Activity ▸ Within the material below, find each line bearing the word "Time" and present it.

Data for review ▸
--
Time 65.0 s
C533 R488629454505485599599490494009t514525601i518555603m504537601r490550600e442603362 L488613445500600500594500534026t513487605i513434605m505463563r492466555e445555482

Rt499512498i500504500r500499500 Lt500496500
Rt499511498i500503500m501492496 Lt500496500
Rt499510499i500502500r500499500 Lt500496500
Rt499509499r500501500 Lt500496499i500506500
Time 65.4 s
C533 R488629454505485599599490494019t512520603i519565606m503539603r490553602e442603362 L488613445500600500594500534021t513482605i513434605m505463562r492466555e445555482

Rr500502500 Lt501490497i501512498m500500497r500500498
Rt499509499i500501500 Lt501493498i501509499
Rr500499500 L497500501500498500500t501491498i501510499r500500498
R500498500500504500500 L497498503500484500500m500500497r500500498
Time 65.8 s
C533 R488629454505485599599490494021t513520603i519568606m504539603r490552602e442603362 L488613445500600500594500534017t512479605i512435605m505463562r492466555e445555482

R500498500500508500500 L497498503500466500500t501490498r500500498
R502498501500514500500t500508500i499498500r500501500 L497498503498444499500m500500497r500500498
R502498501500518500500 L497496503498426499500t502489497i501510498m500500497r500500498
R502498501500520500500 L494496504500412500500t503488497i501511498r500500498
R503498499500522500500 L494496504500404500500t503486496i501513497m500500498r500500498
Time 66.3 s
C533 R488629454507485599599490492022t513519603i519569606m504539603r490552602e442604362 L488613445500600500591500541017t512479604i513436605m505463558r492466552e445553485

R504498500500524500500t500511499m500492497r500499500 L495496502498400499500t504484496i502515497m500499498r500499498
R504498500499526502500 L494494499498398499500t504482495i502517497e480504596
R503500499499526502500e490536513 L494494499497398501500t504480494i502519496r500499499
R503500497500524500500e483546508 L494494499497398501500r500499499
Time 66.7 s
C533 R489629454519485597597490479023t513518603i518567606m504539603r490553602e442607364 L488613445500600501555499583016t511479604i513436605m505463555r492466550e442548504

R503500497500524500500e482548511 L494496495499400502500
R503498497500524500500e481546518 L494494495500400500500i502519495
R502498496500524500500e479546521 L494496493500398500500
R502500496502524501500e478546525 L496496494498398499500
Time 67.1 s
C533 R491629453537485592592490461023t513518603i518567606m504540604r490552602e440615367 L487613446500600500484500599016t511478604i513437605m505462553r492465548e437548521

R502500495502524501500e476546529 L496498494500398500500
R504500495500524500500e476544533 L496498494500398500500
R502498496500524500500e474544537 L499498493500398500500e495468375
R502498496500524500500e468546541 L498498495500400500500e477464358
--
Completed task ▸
Time 65.0 s
Time 65.4 s
Time 65.8 s
Time 66.3 s
Time 66.7 s
Time 67.1 s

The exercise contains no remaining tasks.